If we're trying to quantify what they can NEVER do, I think we'd have to resort to some theoretical results rather than a list empirical evidence of what they can't do now.
The terminology you'd look for in the literature would be "expressibility".
We have to be a bit more honest about the things we can actually do ourselves. Most people I know would flunk most of the benchmarks we use to evaluate LLMs. Not just a little bit but more like completely and utterly and embarrassingly so. It's not even close; or fair. People are surprisingly alright at a narrow set of problems. Particularly when it doesn't involve knowledge. Most people also suck at reasoning (unless they had years of training), they suck at factual knowledge, they aren't half bad at visual and spatial reasoning, and fairly gullible otherwise.
Anyway, this list looks more like a "hold my beer" moment for AI researchers than any fundamental objections for AIs to stop evolving any further. Sure there are weaknesses, and paths to address those. Anyone claiming that this is the end of the road in terms of progress is going to be in for some disappointing reality check probably a lot sooner than is comfortable.
And of course by narrowing it to just LLMs, the authors have a bit of an escape hatch because they conveniently exclude any further architectures, alternate strategies, improvements, that might otherwise overcome the identified current weaknesses. But that's an artificial constraint that has no real world value; because of course AI researchers are already looking beyond the current state of the art. Why wouldn't they.
It's clear that what's missing is flexibility and agency. For anything that can be put into text or a short conversation, and I'd have to chose between access to ChatGPT or a random human, I know what I'd chose.
Agency is one of those things we probably want to think about quite a bit. Especially with the the willingness for people to hook up it up to things that interact with the real world.

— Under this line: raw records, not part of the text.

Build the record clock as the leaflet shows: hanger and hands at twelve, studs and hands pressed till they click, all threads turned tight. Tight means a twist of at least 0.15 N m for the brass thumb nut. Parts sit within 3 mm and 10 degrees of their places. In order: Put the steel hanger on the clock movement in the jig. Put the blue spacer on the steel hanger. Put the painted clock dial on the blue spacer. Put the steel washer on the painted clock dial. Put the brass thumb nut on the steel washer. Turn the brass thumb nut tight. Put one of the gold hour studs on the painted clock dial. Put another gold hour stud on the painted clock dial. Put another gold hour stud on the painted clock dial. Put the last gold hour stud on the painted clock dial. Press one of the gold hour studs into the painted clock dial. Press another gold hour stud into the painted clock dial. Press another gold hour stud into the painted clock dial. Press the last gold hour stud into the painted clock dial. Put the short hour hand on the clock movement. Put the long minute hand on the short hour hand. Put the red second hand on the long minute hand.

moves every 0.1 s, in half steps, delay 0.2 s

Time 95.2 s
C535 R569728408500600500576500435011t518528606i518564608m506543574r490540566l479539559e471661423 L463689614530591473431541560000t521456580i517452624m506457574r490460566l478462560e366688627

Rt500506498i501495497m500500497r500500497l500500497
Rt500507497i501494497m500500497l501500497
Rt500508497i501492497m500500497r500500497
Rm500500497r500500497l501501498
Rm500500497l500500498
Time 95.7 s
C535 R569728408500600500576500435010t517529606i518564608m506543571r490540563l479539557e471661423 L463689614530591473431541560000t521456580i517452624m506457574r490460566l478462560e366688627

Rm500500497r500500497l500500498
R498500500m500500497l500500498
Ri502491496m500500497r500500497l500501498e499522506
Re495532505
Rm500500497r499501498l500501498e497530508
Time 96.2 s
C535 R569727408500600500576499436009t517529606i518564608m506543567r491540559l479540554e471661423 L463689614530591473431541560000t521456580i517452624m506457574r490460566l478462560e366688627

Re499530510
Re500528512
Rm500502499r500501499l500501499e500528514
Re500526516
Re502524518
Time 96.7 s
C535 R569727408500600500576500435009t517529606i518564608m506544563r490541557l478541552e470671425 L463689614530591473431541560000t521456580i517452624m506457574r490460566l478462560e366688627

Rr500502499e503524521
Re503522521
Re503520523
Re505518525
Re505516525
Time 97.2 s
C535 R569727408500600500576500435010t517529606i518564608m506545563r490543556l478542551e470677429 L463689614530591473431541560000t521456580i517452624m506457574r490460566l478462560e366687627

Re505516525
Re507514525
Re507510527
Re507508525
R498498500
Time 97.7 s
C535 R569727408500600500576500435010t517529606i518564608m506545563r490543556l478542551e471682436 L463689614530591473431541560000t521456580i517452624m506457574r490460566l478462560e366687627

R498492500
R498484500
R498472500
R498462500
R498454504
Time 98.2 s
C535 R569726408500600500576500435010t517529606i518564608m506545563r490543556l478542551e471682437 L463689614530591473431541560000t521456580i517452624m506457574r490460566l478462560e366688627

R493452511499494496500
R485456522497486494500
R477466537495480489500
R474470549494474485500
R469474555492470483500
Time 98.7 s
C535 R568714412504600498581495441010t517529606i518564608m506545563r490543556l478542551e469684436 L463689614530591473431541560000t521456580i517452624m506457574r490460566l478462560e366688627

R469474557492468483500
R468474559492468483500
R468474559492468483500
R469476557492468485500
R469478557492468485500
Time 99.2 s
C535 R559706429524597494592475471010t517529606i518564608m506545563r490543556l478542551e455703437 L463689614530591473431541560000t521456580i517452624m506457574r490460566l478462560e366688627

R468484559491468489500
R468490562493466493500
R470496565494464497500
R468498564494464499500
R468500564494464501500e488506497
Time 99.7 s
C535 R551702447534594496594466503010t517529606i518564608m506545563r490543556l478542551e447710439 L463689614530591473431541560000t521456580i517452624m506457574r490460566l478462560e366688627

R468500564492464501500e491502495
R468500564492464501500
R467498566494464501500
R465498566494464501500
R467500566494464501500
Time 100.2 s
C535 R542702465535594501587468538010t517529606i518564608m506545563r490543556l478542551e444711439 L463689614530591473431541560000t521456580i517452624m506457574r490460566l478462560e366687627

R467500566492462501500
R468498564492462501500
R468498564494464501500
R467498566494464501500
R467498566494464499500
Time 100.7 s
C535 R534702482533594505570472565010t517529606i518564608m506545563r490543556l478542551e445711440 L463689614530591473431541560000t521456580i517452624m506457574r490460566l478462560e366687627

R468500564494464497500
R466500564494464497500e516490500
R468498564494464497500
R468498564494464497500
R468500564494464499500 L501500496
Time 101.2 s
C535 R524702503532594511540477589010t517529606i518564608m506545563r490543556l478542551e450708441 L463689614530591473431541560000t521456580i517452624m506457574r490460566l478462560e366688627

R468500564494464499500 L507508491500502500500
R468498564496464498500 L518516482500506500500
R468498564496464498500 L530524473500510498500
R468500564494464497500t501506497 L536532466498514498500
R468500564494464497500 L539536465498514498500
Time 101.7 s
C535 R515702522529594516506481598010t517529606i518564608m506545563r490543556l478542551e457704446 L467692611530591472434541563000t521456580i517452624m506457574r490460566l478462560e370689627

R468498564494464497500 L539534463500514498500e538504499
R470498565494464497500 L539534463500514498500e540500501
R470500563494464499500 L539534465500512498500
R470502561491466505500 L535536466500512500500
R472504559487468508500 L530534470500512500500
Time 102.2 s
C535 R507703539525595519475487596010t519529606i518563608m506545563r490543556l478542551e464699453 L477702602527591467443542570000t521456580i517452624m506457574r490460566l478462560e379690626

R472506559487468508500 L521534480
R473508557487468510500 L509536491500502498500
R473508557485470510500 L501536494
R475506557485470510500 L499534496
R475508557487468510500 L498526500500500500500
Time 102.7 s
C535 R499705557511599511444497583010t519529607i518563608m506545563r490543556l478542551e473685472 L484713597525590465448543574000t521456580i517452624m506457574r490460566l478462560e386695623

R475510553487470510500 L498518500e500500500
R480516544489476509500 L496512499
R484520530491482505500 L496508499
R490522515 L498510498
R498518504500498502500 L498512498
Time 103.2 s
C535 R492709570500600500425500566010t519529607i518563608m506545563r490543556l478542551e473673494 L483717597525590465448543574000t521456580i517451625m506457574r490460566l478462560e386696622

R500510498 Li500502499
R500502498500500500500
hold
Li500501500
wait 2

Thank you for sharing this here. Rigorous work on the "expressibility" of current LLMs (i.e., which classes of problems can they tackle?) is surely more important, but I suspect it will go over head of most HN readers, many of whom have minimal to zero formal training on topics relating to computational complexity.
Sort of moot anyway. If statements can approximate any function, most programming languages are effectively turing complete. What's important about specific architectures like transformers is they allow for comparatively efficient determination of the set of weights that will approximate some narrower class of functions. It's finding the weights that's important, not the theoretical representation power.
I think the person you're replying to may have been referring to the problem of a MLP approximating a sine wave for out of distribution samples, i.e. the entire set of real numbers.
There's all sorts of things a neural net isn't doing without a body. Giving birth or free soloing El Capitan come to mind. It could approximate the functions for both in token-land, but who cares?
For a review of this topic, I'd suggest: https://nessie.ilab.sztaki.hu/~kornai/2023/Hopf/Resources/st...
The authors of this review have themselves written several articles on the topic, and there is also empirical evidence connected to these limitations.